アクセス方法 | 最寄り駅・バス停 | 所要時間 |
路面電車 | 岡電東山線「東山・おかでんミュージアム駅」 | 徒歩 約6分 |
路面電車 | 岡電東山線「中納言駅」 | 徒歩 約9分 |
バス | 岡電バス・宇野バス「朝日高前」 | 徒歩 約3分 |
バス | 両備バス「古京」 | 徒歩 約3分 |
自転車 | JR岡山駅から | 約15分 |
自転車 | JR西川原駅から | 約10分 |
通学エリアは岡山市内全域はもちろん、倉敷市や玉野市、赤磐市など、県内の広範囲に及びます。遠方からJRを利用し、岡山駅からバスや自転車に乗り換えて通学する生徒も少なくありません。
岡山朝日高等学校受験生へのワンポイントアドバイス
ここまで読んでいただき、岡山朝日高等学校の魅力と厳しさの両面が見えてきたかと思います。最後に、進学アドバイザーとして、この学校を目指す皆さんへ応援メッセージを送ります。

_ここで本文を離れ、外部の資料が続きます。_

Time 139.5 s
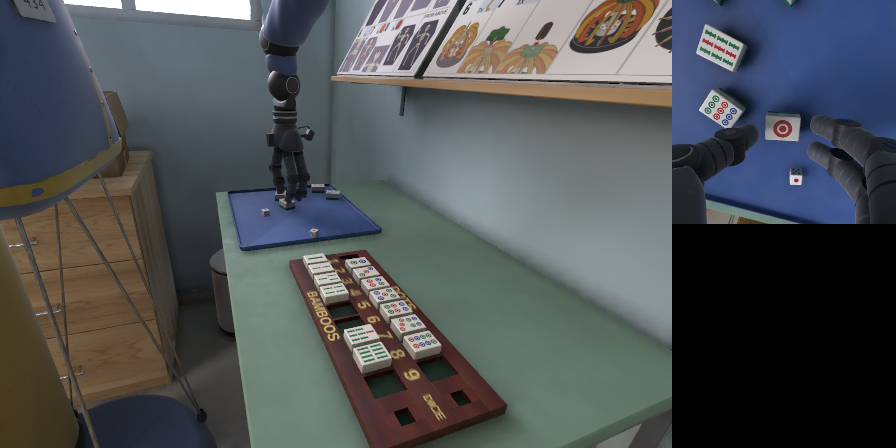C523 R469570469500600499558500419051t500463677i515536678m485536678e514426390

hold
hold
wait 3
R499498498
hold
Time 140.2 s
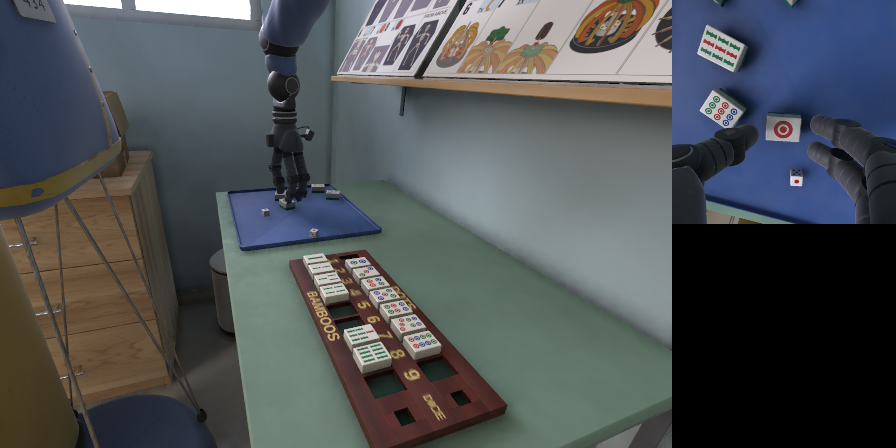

岡山朝日高等学校は、「自分で自分の道を切り拓きたい」という強い意志を持つ生徒に特におすすめです。誰かに指示されるのを待つのではなく、知的好奇心に突き動かされて自ら学び、高い目標に向かって努力を続けられる人にとって、これ以上ない成長の舞台となるでしょう。また、勉強だけでなく、学校行事や部活動にも全力で打ち込み、充実した3年間を送りたいと考える人にも最適な環境です。岡山朝日高等学校が求めるのは、まさにそんな「自律した学習者」なのです。
受験勉強においては、内申点対策と学力検査対策の両輪が不可欠です。特に学力検査では、県立高校共通問題の理科・社会で満点近くを取ることを目指しつつ、学校独自に作成される国語・数学・英語でいかに得点できるかが合否を分けます。過去問を徹底的に分析し、応用力や思考力を問う問題に慣れておくことが重要です。大変な道のりですが、岡山朝日高等学校での学びは、あなたの人生を間違いなく豊かにしてくれます。高い志を持って、挑戦してください。応援しています。
※最新かつ正確な情報は、必ず高校の公式サイトや学校説明会で確認してください。